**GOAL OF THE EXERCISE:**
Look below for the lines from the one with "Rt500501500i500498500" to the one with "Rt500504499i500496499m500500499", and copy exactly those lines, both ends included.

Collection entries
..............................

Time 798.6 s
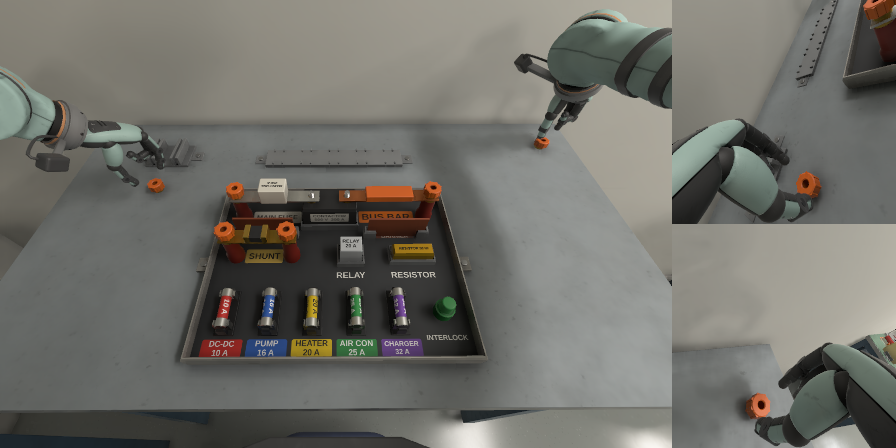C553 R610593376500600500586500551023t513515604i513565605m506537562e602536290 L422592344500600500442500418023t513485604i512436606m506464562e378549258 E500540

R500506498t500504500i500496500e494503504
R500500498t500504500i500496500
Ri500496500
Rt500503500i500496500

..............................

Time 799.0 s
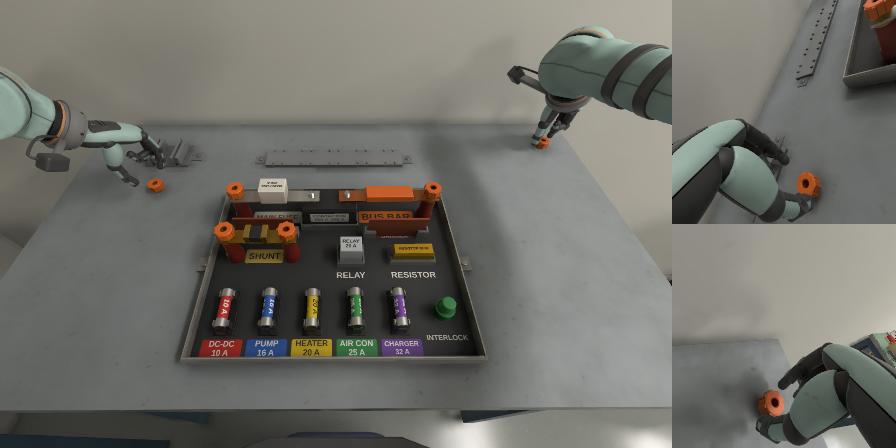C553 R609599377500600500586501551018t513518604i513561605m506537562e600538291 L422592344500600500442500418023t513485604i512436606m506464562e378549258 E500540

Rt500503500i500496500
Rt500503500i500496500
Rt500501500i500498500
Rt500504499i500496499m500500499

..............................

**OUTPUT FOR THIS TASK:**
Rt500501500i500498500
Rt500504499i500496499m500500499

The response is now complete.